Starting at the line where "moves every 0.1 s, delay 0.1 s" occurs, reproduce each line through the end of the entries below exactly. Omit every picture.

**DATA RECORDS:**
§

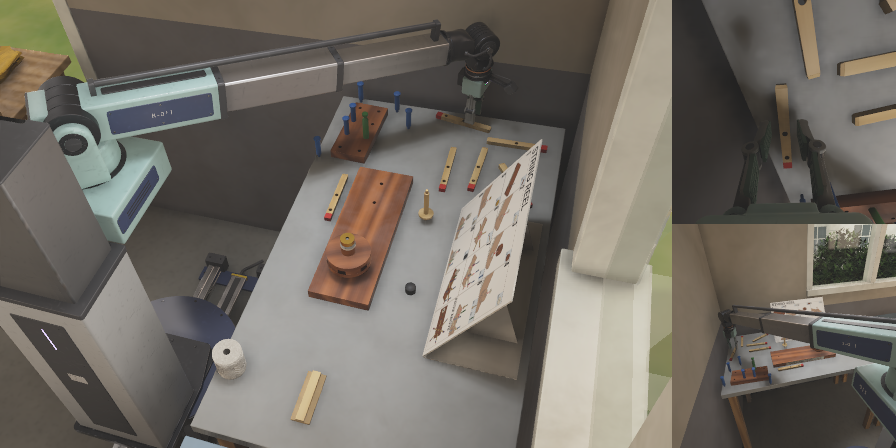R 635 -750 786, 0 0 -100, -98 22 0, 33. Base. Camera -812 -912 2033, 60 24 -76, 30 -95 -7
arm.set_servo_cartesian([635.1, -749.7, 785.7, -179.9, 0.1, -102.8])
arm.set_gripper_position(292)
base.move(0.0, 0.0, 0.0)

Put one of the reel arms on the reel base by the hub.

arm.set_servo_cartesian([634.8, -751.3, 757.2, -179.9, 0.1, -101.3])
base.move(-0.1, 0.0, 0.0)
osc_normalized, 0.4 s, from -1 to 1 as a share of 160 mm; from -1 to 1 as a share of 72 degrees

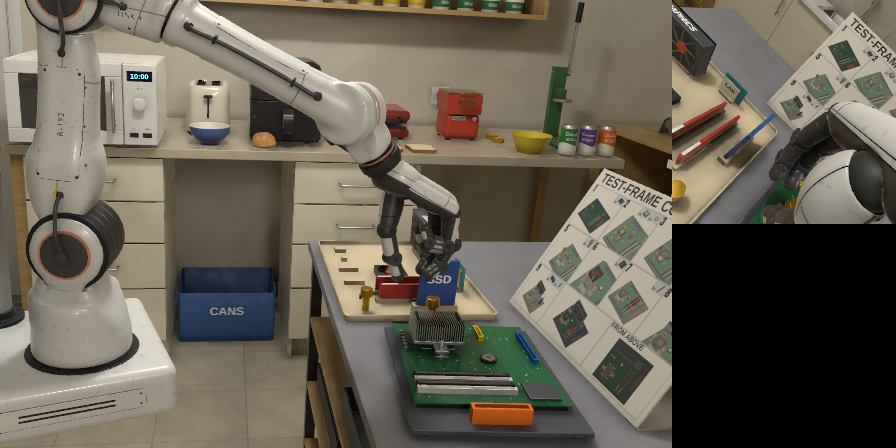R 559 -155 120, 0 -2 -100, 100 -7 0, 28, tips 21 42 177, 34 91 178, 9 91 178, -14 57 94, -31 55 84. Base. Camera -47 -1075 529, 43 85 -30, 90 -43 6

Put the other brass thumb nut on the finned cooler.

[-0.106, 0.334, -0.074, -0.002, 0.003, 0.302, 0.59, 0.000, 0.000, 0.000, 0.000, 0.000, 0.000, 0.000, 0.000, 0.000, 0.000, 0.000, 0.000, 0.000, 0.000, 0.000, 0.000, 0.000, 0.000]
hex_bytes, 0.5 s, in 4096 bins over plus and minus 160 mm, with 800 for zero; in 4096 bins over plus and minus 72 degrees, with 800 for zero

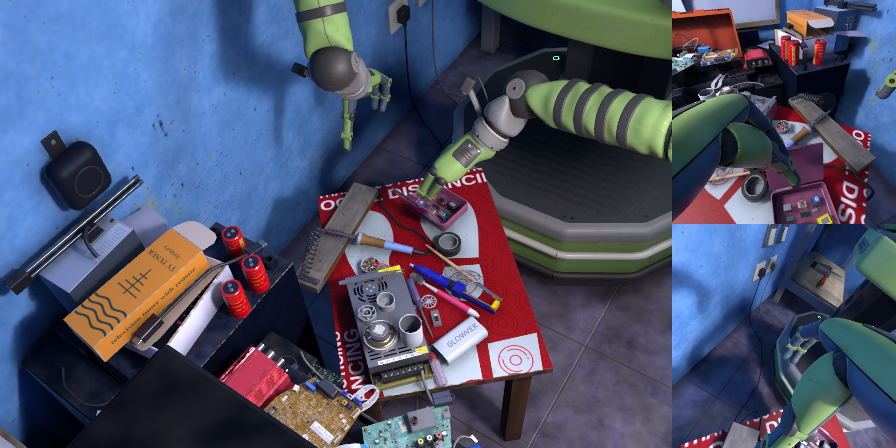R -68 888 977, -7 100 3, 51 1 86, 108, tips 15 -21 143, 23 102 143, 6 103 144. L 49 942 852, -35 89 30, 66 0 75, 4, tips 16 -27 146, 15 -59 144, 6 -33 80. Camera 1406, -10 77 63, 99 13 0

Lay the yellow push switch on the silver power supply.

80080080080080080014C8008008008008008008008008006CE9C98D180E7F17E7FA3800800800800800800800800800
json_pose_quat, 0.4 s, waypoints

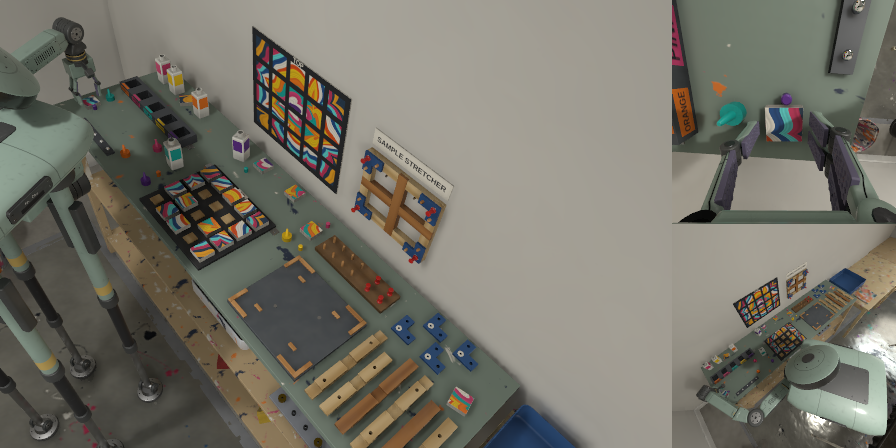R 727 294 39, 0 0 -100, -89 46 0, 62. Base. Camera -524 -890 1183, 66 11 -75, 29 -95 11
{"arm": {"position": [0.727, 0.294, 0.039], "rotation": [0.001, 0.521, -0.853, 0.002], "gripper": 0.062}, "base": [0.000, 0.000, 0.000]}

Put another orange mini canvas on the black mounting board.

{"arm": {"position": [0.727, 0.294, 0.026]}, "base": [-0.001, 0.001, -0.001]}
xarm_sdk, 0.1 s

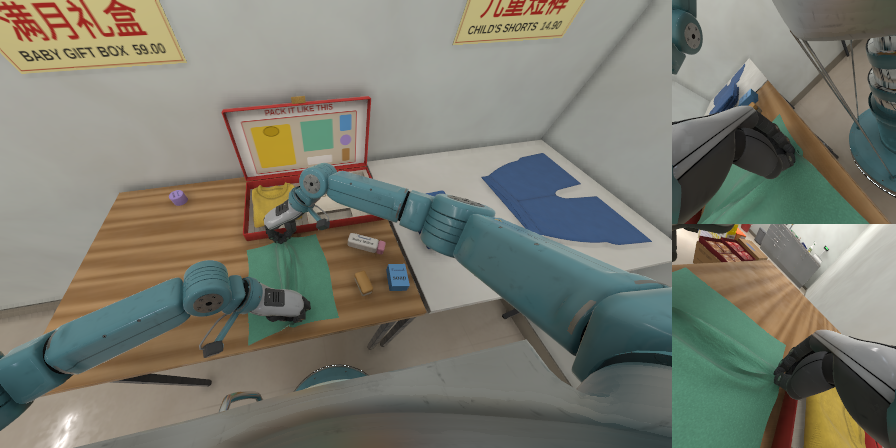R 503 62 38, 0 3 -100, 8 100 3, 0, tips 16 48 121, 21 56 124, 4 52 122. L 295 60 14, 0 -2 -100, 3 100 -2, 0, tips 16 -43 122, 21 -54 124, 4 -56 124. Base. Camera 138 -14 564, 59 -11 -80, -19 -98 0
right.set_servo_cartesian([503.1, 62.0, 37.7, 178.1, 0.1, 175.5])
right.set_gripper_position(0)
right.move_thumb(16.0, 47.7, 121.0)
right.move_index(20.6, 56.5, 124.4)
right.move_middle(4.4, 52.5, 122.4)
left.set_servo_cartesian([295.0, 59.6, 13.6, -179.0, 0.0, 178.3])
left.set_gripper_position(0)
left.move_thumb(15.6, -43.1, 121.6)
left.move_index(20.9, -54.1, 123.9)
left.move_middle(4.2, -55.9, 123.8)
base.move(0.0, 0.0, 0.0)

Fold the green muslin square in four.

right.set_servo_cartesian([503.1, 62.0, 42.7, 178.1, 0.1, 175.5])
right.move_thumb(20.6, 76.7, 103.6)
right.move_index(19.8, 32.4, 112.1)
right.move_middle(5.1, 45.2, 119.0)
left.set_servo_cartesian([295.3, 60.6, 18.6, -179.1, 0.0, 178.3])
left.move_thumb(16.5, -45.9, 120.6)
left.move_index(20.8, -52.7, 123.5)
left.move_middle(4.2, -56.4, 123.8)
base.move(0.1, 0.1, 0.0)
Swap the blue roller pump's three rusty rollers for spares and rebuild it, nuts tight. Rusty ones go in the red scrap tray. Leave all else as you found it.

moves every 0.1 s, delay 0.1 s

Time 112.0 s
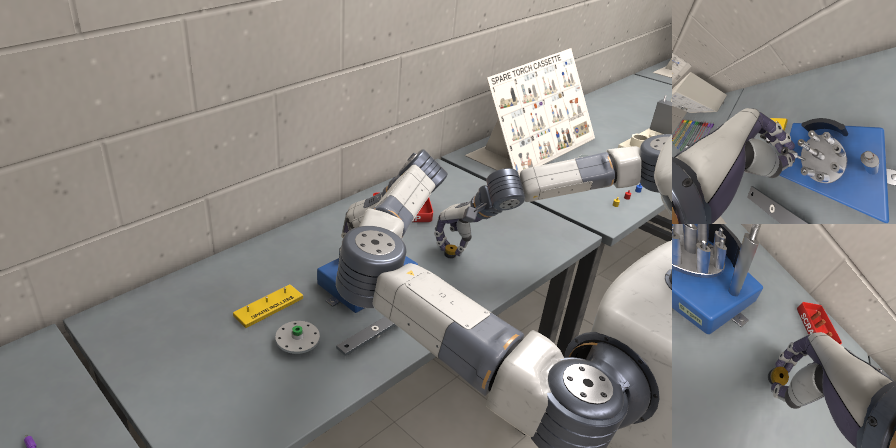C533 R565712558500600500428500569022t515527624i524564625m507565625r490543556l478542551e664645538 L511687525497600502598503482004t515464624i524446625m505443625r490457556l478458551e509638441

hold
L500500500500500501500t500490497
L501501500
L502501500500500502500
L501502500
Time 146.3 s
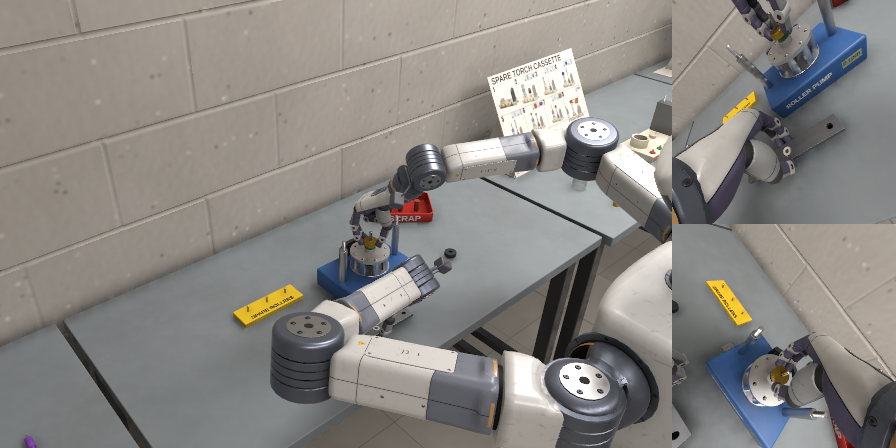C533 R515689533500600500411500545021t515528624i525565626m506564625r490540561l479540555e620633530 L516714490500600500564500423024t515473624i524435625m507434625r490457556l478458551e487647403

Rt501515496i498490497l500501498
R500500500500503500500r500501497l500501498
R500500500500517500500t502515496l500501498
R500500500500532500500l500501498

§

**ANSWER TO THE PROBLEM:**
moves every 0.1 s, delay 0.1 s

Time 112.0 s
C533 R565712558500600500428500569022t515527624i524564625m507565625r490543556l478542551e664645538 L511687525497600502598503482004t515464624i524446625m505443625r490457556l478458551e509638441

hold
L500500500500500501500t500490497
L501501500
L502501500500500502500
L501502500
Time 146.3 s
C533 R515689533500600500411500545021t515528624i525565626m506564625r490540561l479540555e620633530 L516714490500600500564500423024t515473624i524435625m507434625r490457556l478458551e487647403

Rt501515496i498490497l500501498
R500500500500503500500r500501497l500501498
R500500500500517500500t502515496l500501498
R500500500500532500500l500501498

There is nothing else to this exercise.